Porous materials occur throughout nature and industry, from volcanic rocks, to sponges, through to filters; they comprise a solid structure, which could be like honeycomb or a packing of grains, with gaps (pores) throughout. These pores allows fluid and small contaminants carried by the fluid, such as salt in seawater, to travel through the material. The shape and size of these pores affects the passage of fluid, which in turn affects the path the contaminants take and how much becomes trapped within the solid structure. A key example in industry is filtration; filters are used in everyday objects such as vacuum cleaners, masks, and air-purification devices.
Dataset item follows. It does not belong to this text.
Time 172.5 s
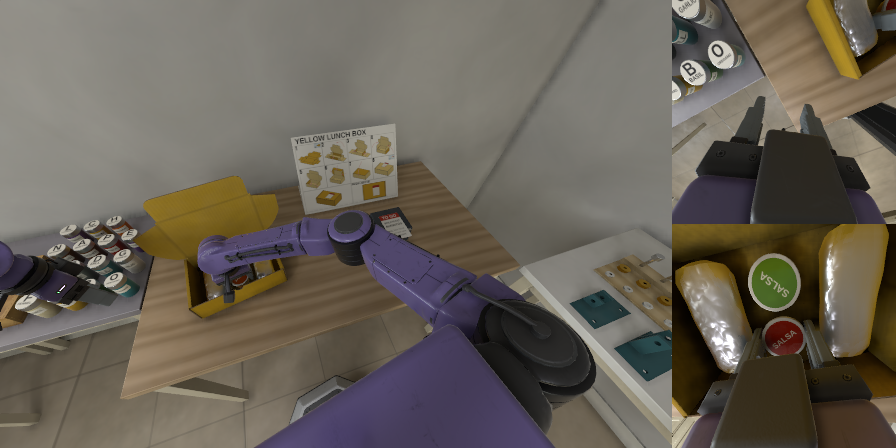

Despite the prevalence of filters in our everyday lives, the effect of the underlying structure of the filter on the contaminant removal remains poorly understood, and improving our understanding of this remains a major challenge.
Many filtration materials are man-made and thus we can construct the filter to optimise its efficiency. The question then remains: how can one determine the optimal filter design? This could be approached by manufacturing a range of filters with different obstacle size and spacing (the microstructure) and then experimentally testing these materials to see which is optimal. However, this will only test a particular set of filter microstructures and so a better filter may exist. Further, experimental testing is time consuming and costly. To avoid these issues we can instead develop a mathematical model for a filter in which we can easily vary the microstructure.
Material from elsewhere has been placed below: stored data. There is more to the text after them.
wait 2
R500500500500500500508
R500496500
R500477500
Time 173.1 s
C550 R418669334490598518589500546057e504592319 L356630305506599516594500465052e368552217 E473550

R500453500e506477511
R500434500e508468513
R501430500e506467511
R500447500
In our work - with Satya Pramanik, Mo Dalwadi, Chris MacMinn and Ian Griffiths - we designed a filter shown in the diagram, which is a two-dimensional microstructure comprising an array of obstacles with smooth but arbitrary shape. This has two degrees of microstructural freedom - we can change both the obstacles' size and spacing. This model enables us to see how the removal capacity of the filter varies as we change the microstructure and makes a first step towards finding an optimal filter.
We applied our model to a simple one-dimensional set-up for a filter and found the following key results:
- The concentration of contaminant at the outlet of the filter depends not only on the porosity (the fraction of air space in a filter) but also on the microstructure.
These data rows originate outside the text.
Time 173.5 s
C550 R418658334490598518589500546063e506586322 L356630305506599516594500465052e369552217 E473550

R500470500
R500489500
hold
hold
- Decreasing the porosity along the length of the filter leads to a more efficient filter than keeping a constant porosity or increasing the porosity.
- For a fixed porosity, decreasing the spacing between obstacles as well as the obstacle size removes more contaminant - that is, a filter that has larger obstacles further apart at the inlet is more effective. This effect increases as the porosity decreases.
The model for a filter with two degrees of microstructural freedom developed is quick and straightforward to solve on a computer. As such it may be run thousands of times for different combinations of obstacle size and spacing. Thus, it is the ideal model to use for optimising the design of filter through microstructural variations. Our work may be generalised to explore more complex microstructures and ultimately make advances into understanding what an optimal filter structure would look like.
Lucy Auton is a Postdoctoral Research Associate in Oxford Mathematics.